Y obedecemos, vivimos, olvidamos, hasta la noche en que nuestro sueño se rompe con el grito de un cuerno que nos llama urgente. Son los viejos. Seguimos el sonido hasta un claro cercano. Ahí están: El herrero arrodillado, los ojos ahogados. La ramita, a su lado, con la mirada perdida en las estrellas. Detrás de ellos, no entendemos lo que vemos. Conocemos parte del esqueleto: eso es madera, eso es cuerda, eso es vidrio, eso es piel de cabra robada de nuestras tiendas. El resto, adivinamos de dónde viene por el olor ligeramente quemado, ligeramente metálico: son los pedazos de cielo que caen con las lluvias malas. Las formas y funciones que les ha dado son absurdas, imposibles: cosas que ruedan rápido o lento, cosas que se mueven, que silban, que cantan, que cuentan, que muestran pasados y futuros, que florecen maravillas; cosas que giran tan rápido que producen pequeños rayos sin tormenta ni lluvia. Bajamos los ojos, asustados. La memoria colectiva nos patea, gimiendo primero y luego gritando palabras prohibidas: “¡máquina! ¡MÁQUINA!”.
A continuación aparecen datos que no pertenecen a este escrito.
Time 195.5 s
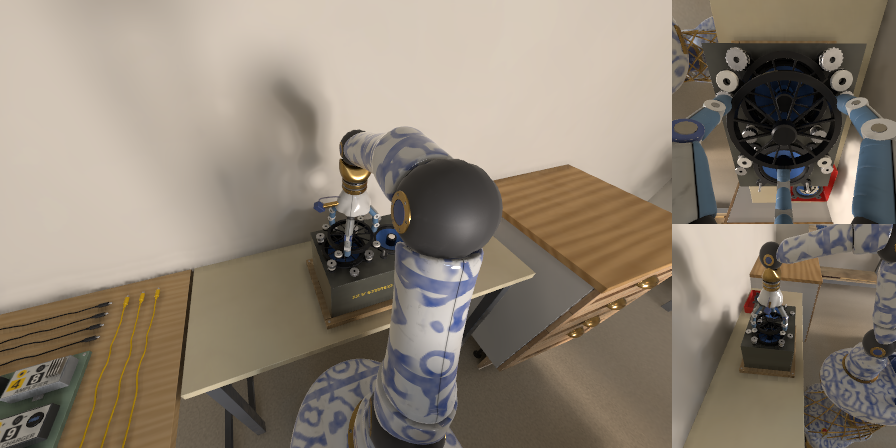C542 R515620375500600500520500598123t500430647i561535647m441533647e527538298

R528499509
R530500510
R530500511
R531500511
Sabemos, pero debemos olvidar. Sabemos que las máquinas prometen, seducen; sabemos que tienen un propósito. El susurro de sus engranajes nos tienta a abrir los ojos, desentrañar funciones, laberintos; saboreamos de nuevo en los labios el dulce placer de la automatización. Aterrados, presionamos los párpados hasta que la oscuridad se convierte en un sol blanco que estalla.
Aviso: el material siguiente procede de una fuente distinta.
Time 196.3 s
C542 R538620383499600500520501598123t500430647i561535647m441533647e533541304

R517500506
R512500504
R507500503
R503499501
El más sabio de nuestros viejos da dos palmadas y el herrero se levanta. Hacha en mano, parte de tajo la espina del monstruo. La ramita grita como si el golpe la hubiera partido a ella, como si pecado y pecadora estuvieran unidos por el ombligo. “¿Por qué?” pregunta, todas las estrellas apagándosele en los ojos. El herrero no la mira, la avienta de un manotazo cuando trata de impedir que el hacha suba. Con un grito y otro golpe, amputa las extremidades del engendro; otro y cercena sus centenares de ojos, sus venas zumbantes de electricidad infecta que intenta mordernos, despertando las fiebres del destruir y crear. No sabemos si tarda un minuto o días, oímos los golpes hasta que el crimen de su semilla queda deshecho en el suelo árido.
Pero los viejos no perdonan fácilmente. Sólo el fuego purifica.
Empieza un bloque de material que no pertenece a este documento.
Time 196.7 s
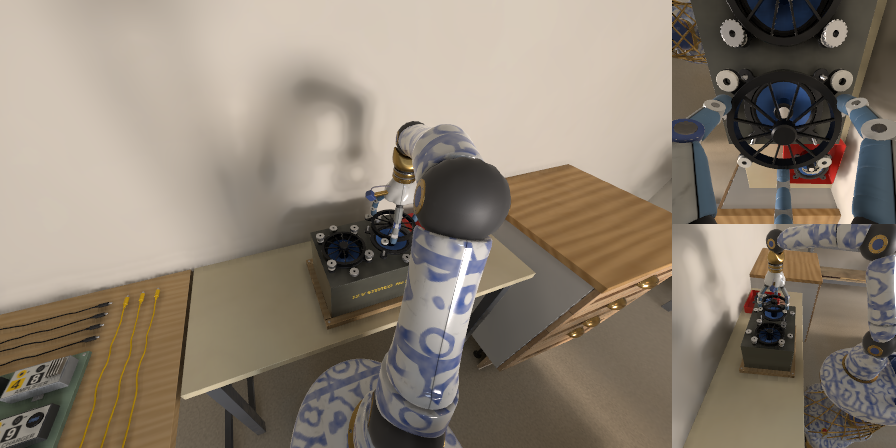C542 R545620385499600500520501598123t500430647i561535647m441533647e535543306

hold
Nos obligan a mirar, porque lo sagrado no existe, pero sí el pecado. Primero va la mano del herrero, entregada al fuego de la forja. Es diestro, así que metemos su mano zurda. Mientras yace como muerto y la ramita llora sobre su pecho, las ancianas levantan la hoguera de purificación, los viejos la encienden. El herrero grita, suplica, muerde como un animal que huele la muerte; para contener su furia hace falta todo el peso de nuestros cuerpos, de nuestros miedos. Alguien (cerramos los ojos para no saber) arrastra a la niña que no lucha, que no grita mientras las llamas le comen los tobillos. Amarrarla parece insensato, irreal en algo que por ahora sólo parece un sueño maligno, algo que contaremos no ante una hoguera, sino al calor de una fogata para asustar a los niños traviesos. Así que dejamos que Lila arda así, como por gusto, parada en el centro de la pira con los ojos fijos en el cielo. Las viejas alimentan el fuego; cuando sube la llamarada la niña abre la boca y canta o grita o se rompe, no sabemos: el sonido imposiblemente agudo nos hace sangrar la nariz, vibramos entre el ruido y el olor de la carne quemada. Cerramos los ojos, el mundo es negro. Los abrimos y, ¡Oh, dioses! Todo está lleno de estrellas.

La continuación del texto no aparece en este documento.